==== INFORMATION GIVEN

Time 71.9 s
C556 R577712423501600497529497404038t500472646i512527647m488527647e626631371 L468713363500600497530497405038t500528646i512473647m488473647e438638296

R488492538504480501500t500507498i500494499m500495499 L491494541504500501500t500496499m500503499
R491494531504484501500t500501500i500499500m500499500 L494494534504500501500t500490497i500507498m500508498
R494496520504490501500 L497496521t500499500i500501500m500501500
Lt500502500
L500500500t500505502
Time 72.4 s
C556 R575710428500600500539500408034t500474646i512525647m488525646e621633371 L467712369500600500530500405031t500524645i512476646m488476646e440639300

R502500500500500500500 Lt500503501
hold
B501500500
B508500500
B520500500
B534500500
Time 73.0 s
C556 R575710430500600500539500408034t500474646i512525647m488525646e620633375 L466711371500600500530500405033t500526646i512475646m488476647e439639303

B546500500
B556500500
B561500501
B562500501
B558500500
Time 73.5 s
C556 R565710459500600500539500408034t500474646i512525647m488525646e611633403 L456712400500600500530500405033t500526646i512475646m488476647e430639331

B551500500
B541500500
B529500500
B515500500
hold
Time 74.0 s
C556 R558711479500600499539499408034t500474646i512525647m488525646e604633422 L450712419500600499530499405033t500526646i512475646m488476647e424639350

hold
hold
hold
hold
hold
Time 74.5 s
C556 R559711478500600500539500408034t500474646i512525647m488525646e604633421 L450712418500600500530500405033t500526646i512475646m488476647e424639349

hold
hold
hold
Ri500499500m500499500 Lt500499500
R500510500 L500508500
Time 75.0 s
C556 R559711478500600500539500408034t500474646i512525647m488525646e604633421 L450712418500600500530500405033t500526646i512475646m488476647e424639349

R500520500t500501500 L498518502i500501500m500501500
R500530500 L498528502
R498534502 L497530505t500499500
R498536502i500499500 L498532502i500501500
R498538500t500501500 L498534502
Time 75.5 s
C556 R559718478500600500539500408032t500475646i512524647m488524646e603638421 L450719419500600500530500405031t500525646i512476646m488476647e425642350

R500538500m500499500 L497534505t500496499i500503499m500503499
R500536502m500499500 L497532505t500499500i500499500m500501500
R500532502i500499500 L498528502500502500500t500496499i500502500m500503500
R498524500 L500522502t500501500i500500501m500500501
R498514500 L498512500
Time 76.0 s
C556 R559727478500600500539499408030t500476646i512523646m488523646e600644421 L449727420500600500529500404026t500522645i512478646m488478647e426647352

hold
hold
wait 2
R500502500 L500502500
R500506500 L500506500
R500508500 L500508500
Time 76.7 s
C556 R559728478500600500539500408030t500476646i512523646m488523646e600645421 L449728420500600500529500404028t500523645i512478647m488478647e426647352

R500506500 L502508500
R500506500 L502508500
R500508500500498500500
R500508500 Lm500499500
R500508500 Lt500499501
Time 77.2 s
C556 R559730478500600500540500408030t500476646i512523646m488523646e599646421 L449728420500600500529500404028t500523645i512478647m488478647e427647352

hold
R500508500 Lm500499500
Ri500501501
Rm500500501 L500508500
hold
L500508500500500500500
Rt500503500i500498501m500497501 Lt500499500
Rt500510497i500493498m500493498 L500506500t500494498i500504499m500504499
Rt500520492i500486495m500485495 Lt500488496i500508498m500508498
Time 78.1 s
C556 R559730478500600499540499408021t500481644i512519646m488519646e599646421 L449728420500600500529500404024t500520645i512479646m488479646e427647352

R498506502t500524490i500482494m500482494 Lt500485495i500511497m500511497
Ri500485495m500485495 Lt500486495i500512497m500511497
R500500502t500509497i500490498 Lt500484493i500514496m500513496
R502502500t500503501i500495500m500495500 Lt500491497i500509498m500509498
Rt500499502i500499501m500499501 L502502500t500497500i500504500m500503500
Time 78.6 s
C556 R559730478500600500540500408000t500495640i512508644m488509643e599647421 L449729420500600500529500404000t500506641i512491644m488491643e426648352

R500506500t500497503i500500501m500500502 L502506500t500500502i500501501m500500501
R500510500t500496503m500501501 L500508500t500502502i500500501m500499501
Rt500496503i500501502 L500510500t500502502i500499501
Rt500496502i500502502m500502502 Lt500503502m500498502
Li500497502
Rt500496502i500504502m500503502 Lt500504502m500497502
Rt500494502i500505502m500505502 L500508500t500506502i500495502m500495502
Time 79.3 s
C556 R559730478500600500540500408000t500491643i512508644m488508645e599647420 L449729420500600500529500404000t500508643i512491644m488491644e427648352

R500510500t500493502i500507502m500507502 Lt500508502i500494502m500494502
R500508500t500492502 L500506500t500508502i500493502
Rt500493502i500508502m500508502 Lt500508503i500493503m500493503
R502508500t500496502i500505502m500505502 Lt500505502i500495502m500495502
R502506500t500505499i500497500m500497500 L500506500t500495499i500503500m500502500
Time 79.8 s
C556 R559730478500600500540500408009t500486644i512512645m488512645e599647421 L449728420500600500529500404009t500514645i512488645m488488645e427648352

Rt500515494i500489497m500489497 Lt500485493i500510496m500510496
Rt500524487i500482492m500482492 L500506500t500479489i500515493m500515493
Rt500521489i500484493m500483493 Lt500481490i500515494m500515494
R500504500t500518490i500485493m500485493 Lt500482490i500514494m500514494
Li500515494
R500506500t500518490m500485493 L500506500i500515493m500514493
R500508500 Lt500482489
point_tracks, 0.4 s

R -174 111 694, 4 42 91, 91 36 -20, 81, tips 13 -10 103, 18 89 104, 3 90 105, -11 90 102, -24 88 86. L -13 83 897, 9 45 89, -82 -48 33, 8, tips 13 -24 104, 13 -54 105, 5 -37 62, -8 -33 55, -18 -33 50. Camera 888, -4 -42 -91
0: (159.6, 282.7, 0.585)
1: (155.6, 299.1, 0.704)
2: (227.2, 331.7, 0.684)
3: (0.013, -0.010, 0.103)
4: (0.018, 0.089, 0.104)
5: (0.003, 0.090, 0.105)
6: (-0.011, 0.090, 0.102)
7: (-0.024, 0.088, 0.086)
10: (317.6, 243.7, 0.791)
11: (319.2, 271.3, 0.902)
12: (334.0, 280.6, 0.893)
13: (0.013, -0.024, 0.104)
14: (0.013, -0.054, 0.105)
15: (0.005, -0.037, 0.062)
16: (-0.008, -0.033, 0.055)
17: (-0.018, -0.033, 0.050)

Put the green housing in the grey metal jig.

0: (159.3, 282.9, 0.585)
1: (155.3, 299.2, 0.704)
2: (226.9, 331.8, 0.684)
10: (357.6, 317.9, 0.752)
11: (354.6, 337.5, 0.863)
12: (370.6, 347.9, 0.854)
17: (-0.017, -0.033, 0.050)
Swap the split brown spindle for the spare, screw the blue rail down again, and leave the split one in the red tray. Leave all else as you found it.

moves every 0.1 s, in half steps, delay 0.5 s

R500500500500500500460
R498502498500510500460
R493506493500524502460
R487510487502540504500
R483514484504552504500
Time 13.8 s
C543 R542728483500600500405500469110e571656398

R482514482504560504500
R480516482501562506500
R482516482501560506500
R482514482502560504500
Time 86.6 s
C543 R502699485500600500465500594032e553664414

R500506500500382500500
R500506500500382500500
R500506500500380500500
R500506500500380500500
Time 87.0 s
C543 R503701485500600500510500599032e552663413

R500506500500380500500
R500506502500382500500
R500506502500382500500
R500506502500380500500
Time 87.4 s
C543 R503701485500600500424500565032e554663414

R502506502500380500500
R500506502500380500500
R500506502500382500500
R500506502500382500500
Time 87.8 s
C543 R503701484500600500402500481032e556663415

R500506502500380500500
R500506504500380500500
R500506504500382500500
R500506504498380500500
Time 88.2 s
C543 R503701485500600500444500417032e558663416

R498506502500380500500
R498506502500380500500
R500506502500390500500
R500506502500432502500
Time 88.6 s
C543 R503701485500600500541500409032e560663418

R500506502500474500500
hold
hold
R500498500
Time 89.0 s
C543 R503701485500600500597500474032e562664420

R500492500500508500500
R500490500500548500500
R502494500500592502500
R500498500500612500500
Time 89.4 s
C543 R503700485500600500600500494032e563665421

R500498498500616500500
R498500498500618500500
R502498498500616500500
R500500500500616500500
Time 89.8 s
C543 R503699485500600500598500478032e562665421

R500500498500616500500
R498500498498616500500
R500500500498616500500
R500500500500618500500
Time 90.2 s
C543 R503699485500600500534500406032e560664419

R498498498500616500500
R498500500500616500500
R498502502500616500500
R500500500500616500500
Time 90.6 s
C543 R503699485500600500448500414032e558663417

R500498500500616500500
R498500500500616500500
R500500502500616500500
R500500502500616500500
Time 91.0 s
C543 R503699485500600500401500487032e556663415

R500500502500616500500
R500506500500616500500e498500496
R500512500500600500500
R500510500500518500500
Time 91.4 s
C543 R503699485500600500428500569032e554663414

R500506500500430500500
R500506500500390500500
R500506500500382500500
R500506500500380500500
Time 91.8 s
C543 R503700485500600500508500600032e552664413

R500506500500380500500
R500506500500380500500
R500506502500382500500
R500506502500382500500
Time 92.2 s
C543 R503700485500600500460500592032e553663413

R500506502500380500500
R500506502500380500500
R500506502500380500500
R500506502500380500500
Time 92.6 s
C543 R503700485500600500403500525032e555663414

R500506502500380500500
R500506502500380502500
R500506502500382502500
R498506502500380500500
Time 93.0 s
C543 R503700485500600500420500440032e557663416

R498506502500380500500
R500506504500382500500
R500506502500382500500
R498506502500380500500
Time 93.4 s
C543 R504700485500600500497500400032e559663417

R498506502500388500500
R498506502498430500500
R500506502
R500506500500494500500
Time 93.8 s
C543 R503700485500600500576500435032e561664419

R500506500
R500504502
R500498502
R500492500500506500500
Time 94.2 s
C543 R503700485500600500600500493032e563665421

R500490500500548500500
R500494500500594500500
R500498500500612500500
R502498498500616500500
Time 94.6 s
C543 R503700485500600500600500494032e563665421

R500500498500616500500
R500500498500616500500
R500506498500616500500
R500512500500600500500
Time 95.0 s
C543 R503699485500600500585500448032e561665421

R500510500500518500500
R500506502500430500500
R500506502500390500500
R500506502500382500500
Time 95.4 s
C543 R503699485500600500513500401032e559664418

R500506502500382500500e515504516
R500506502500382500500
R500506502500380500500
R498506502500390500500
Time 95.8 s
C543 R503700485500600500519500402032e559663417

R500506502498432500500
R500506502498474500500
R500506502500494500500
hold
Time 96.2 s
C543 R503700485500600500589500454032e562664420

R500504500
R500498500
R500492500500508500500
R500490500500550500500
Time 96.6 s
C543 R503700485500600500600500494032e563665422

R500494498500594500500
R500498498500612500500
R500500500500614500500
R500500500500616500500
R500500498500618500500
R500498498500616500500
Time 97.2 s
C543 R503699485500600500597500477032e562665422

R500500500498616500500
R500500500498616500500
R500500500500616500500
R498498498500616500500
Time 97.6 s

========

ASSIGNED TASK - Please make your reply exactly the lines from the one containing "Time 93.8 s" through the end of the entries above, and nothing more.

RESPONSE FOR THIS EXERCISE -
Time 93.8 s
C543 R503700485500600500576500435032e561664419

R500506500
R500504502
R500498502
R500492500500506500500
Time 94.2 s
C543 R503700485500600500600500493032e563665421

R500490500500548500500
R500494500500594500500
R500498500500612500500
R502498498500616500500
Time 94.6 s
C543 R503700485500600500600500494032e563665421

R500500498500616500500
R500500498500616500500
R500506498500616500500
R500512500500600500500
Time 95.0 s
C543 R503699485500600500585500448032e561665421

R500510500500518500500
R500506502500430500500
R500506502500390500500
R500506502500382500500
Time 95.4 s
C543 R503699485500600500513500401032e559664418

R500506502500382500500e515504516
R500506502500382500500
R500506502500380500500
R498506502500390500500
Time 95.8 s
C543 R503700485500600500519500402032e559663417

R500506502498432500500
R500506502498474500500
R500506502500494500500
hold
Time 96.2 s
C543 R503700485500600500589500454032e562664420

R500504500
R500498500
R500492500500508500500
R500490500500550500500
Time 96.6 s
C543 R503700485500600500600500494032e563665422

R500494498500594500500
R500498498500612500500
R500500500500614500500
R500500500500616500500
R500500498500618500500
R500498498500616500500
Time 97.2 s
C543 R503699485500600500597500477032e562665422

R500500500498616500500
R500500500498616500500
R500500500500616500500
R498498498500616500500
Time 97.6 s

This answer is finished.